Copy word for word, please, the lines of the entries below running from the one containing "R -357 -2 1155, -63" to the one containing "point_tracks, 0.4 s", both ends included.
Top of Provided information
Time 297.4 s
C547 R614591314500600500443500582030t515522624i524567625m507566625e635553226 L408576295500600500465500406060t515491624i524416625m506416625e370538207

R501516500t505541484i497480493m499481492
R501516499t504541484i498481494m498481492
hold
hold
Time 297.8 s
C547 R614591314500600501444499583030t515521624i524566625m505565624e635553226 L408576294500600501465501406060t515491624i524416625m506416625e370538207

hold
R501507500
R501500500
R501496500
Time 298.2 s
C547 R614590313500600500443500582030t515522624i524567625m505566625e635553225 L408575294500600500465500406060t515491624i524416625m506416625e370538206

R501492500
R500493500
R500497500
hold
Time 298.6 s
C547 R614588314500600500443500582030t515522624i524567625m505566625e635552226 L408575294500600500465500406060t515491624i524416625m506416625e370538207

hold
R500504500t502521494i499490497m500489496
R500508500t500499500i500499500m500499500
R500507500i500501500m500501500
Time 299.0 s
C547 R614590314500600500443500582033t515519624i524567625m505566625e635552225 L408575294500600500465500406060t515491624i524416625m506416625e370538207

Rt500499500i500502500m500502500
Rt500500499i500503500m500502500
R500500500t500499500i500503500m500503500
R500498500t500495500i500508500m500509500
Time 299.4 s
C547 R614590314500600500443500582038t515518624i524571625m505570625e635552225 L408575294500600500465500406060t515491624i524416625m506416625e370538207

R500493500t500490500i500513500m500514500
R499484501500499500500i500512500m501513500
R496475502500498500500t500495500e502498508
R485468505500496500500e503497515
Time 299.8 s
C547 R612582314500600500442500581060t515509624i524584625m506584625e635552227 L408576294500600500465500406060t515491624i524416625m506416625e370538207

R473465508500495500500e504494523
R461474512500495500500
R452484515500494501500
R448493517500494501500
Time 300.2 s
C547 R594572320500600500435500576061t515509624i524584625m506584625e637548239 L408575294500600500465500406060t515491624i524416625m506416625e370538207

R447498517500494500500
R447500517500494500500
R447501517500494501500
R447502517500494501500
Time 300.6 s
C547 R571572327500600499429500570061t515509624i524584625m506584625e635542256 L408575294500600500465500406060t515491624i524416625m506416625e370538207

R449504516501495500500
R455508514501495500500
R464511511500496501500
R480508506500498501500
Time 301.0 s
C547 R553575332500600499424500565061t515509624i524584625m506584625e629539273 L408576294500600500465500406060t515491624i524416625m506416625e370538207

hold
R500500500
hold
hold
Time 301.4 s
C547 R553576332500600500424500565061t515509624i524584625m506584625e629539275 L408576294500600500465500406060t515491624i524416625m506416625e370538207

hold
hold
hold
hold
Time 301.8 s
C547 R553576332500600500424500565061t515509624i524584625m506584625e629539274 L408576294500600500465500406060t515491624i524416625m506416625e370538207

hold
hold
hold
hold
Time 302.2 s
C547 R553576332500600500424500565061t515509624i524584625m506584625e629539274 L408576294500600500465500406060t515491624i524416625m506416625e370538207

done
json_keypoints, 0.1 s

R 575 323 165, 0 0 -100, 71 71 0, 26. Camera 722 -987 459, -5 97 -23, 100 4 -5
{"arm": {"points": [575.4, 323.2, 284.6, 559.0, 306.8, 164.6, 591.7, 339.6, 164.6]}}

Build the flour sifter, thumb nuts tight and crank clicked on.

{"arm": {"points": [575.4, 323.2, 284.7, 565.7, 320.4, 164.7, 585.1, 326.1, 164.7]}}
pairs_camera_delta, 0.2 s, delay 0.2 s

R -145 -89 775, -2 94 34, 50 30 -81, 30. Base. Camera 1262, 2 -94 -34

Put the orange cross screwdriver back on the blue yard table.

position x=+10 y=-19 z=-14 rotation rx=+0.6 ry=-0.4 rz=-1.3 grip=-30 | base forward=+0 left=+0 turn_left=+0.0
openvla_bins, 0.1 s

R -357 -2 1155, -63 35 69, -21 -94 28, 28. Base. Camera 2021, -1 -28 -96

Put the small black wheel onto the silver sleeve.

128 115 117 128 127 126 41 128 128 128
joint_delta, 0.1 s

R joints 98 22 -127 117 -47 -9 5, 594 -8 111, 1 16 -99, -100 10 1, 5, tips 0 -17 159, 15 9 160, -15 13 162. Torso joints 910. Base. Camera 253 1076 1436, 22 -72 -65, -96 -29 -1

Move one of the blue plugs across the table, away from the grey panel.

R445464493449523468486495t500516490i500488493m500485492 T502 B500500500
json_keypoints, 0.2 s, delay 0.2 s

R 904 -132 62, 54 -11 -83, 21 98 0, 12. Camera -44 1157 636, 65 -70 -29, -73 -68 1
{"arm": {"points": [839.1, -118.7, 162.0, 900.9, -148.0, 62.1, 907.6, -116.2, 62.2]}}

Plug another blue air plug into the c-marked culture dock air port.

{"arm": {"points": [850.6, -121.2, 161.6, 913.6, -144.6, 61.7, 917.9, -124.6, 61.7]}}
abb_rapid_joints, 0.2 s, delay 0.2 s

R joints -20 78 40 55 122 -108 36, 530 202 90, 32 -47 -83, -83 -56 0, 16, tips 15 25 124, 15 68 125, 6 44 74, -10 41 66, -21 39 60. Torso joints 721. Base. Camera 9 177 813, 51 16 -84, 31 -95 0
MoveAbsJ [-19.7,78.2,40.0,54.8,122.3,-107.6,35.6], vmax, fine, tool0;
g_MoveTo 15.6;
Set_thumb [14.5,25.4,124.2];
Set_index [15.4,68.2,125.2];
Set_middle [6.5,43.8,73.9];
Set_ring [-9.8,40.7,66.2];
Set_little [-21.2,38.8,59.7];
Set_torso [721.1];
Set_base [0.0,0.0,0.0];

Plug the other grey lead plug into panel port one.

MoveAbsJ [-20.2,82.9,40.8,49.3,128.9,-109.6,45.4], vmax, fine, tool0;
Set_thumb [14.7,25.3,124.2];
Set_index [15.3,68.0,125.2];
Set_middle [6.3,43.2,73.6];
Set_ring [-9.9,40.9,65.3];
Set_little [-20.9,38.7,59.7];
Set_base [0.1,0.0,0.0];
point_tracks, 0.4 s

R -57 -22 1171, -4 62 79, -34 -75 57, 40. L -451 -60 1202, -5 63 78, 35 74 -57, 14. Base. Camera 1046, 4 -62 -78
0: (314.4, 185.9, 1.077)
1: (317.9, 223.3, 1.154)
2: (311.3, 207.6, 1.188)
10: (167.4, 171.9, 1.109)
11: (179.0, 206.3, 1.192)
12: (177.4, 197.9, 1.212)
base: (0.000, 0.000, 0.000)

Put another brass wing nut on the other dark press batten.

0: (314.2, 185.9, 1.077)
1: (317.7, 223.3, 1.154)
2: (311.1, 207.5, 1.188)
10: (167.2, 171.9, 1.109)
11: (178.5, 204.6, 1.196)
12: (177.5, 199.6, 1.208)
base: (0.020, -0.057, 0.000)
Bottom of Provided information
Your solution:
R -357 -2 1155, -63 35 69, -21 -94 28, 28. Base. Camera 2021, -1 -28 -96

Put the small black wheel onto the silver sleeve.

128 115 117 128 127 126 41 128 128 128
joint_delta, 0.1 s

R joints 98 22 -127 117 -47 -9 5, 594 -8 111, 1 16 -99, -100 10 1, 5, tips 0 -17 159, 15 9 160, -15 13 162. Torso joints 910. Base. Camera 253 1076 1436, 22 -72 -65, -96 -29 -1

Move one of the blue plugs across the table, away from the grey panel.

R445464493449523468486495t500516490i500488493m500485492 T502 B500500500
json_keypoints, 0.2 s, delay 0.2 s

R 904 -132 62, 54 -11 -83, 21 98 0, 12. Camera -44 1157 636, 65 -70 -29, -73 -68 1
{"arm": {"points": [839.1, -118.7, 162.0, 900.9, -148.0, 62.1, 907.6, -116.2, 62.2]}}

Plug another blue air plug into the c-marked culture dock air port.

{"arm": {"points": [850.6, -121.2, 161.6, 913.6, -144.6, 61.7, 917.9, -124.6, 61.7]}}
abb_rapid_joints, 0.2 s, delay 0.2 s

R joints -20 78 40 55 122 -108 36, 530 202 90, 32 -47 -83, -83 -56 0, 16, tips 15 25 124, 15 68 125, 6 44 74, -10 41 66, -21 39 60. Torso joints 721. Base. Camera 9 177 813, 51 16 -84, 31 -95 0
MoveAbsJ [-19.7,78.2,40.0,54.8,122.3,-107.6,35.6], vmax, fine, tool0;
g_MoveTo 15.6;
Set_thumb [14.5,25.4,124.2];
Set_index [15.4,68.2,125.2];
Set_middle [6.5,43.8,73.9];
Set_ring [-9.8,40.7,66.2];
Set_little [-21.2,38.8,59.7];
Set_torso [721.1];
Set_base [0.0,0.0,0.0];

Plug the other grey lead plug into panel port one.

MoveAbsJ [-20.2,82.9,40.8,49.3,128.9,-109.6,45.4], vmax, fine, tool0;
Set_thumb [14.7,25.3,124.2];
Set_index [15.3,68.0,125.2];
Set_middle [6.3,43.2,73.6];
Set_ring [-9.9,40.9,65.3];
Set_little [-20.9,38.7,59.7];
Set_base [0.1,0.0,0.0];
point_tracks, 0.4 s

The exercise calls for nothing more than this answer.